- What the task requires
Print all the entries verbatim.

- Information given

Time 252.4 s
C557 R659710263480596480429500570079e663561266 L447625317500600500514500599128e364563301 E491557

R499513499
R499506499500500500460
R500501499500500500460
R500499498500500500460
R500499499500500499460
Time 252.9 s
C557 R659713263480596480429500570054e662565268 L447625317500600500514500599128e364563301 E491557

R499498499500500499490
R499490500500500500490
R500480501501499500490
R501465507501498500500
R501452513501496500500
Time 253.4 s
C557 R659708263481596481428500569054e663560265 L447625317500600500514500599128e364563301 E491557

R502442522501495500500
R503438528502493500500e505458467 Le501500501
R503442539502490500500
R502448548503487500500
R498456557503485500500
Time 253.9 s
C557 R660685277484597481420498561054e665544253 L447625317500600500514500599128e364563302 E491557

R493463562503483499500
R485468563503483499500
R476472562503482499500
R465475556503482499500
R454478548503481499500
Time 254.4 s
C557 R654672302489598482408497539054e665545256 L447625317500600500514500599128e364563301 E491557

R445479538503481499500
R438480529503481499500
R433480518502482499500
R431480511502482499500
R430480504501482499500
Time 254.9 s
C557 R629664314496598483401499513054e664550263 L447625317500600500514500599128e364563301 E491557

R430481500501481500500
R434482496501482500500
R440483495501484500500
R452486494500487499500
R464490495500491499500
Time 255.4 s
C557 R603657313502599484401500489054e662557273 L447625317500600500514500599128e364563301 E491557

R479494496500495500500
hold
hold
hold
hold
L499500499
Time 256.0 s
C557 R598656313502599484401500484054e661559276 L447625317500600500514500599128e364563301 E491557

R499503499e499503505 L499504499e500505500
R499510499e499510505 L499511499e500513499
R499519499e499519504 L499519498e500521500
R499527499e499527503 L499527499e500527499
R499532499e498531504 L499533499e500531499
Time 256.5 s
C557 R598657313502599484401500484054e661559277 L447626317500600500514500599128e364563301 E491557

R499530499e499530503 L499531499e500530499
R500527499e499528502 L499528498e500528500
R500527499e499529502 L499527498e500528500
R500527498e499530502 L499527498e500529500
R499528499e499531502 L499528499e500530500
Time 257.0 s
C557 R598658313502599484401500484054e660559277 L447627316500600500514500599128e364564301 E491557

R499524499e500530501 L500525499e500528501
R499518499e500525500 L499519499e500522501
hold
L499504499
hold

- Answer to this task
Time 252.4 s
C557 R659710263480596480429500570079e663561266 L447625317500600500514500599128e364563301 E491557

R499513499
R499506499500500500460
R500501499500500500460
R500499498500500500460
R500499499500500499460
Time 252.9 s
C557 R659713263480596480429500570054e662565268 L447625317500600500514500599128e364563301 E491557

R499498499500500499490
R499490500500500500490
R500480501501499500490
R501465507501498500500
R501452513501496500500
Time 253.4 s
C557 R659708263481596481428500569054e663560265 L447625317500600500514500599128e364563301 E491557

R502442522501495500500
R503438528502493500500e505458467 Le501500501
R503442539502490500500
R502448548503487500500
R498456557503485500500
Time 253.9 s
C557 R660685277484597481420498561054e665544253 L447625317500600500514500599128e364563302 E491557

R493463562503483499500
R485468563503483499500
R476472562503482499500
R465475556503482499500
R454478548503481499500
Time 254.4 s
C557 R654672302489598482408497539054e665545256 L447625317500600500514500599128e364563301 E491557

R445479538503481499500
R438480529503481499500
R433480518502482499500
R431480511502482499500
R430480504501482499500
Time 254.9 s
C557 R629664314496598483401499513054e664550263 L447625317500600500514500599128e364563301 E491557

R430481500501481500500
R434482496501482500500
R440483495501484500500
R452486494500487499500
R464490495500491499500
Time 255.4 s
C557 R603657313502599484401500489054e662557273 L447625317500600500514500599128e364563301 E491557

R479494496500495500500
hold
hold
hold
hold
L499500499
Time 256.0 s
C557 R598656313502599484401500484054e661559276 L447625317500600500514500599128e364563301 E491557

R499503499e499503505 L499504499e500505500
R499510499e499510505 L499511499e500513499
R499519499e499519504 L499519498e500521500
R499527499e499527503 L499527499e500527499
R499532499e498531504 L499533499e500531499
Time 256.5 s
C557 R598657313502599484401500484054e661559277 L447626317500600500514500599128e364563301 E491557

R499530499e499530503 L499531499e500530499
R500527499e499528502 L499528498e500528500
R500527499e499529502 L499527498e500528500
R500527498e499530502 L499527498e500529500
R499528499e499531502 L499528499e500530500
Time 257.0 s
C557 R598658313502599484401500484054e660559277 L447627316500600500514500599128e364564301 E491557

R499524499e500530501 L500525499e500528501
R499518499e500525500 L499519499e500522501
hold
L499504499
hold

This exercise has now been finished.